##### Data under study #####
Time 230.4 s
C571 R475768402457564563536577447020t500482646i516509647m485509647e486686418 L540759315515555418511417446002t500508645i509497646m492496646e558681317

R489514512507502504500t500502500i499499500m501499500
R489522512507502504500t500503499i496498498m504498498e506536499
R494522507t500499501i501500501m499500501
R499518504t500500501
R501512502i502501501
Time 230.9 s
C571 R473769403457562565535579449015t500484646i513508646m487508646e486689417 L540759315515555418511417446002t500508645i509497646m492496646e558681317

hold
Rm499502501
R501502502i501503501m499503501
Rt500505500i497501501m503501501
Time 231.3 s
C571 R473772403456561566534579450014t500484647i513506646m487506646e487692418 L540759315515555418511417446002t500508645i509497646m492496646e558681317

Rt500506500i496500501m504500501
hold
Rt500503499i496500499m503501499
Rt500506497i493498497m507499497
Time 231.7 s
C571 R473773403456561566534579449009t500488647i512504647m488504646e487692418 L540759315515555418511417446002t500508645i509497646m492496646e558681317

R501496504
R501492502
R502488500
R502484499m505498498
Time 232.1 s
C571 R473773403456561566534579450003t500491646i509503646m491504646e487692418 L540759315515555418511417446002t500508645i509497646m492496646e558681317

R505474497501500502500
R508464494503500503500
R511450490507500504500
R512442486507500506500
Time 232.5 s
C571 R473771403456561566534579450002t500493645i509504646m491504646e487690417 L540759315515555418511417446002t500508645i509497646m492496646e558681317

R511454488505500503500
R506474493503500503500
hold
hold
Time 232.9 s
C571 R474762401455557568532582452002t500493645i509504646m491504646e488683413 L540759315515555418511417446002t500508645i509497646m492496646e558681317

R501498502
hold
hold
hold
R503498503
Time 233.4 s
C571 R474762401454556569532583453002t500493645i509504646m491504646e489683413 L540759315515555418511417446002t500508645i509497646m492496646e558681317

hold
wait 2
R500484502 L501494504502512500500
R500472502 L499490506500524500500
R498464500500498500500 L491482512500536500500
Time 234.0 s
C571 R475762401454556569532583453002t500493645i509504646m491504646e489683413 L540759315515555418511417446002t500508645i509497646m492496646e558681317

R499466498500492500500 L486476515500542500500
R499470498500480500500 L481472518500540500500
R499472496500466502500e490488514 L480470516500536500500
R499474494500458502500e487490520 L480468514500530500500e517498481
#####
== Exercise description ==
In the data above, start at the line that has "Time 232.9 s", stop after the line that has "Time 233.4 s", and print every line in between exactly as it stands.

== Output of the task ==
Time 232.9 s
C571 R474762401455557568532582452002t500493645i509504646m491504646e488683413 L540759315515555418511417446002t500508645i509497646m492496646e558681317

R501498502
hold
hold
hold
R503498503
Time 233.4 s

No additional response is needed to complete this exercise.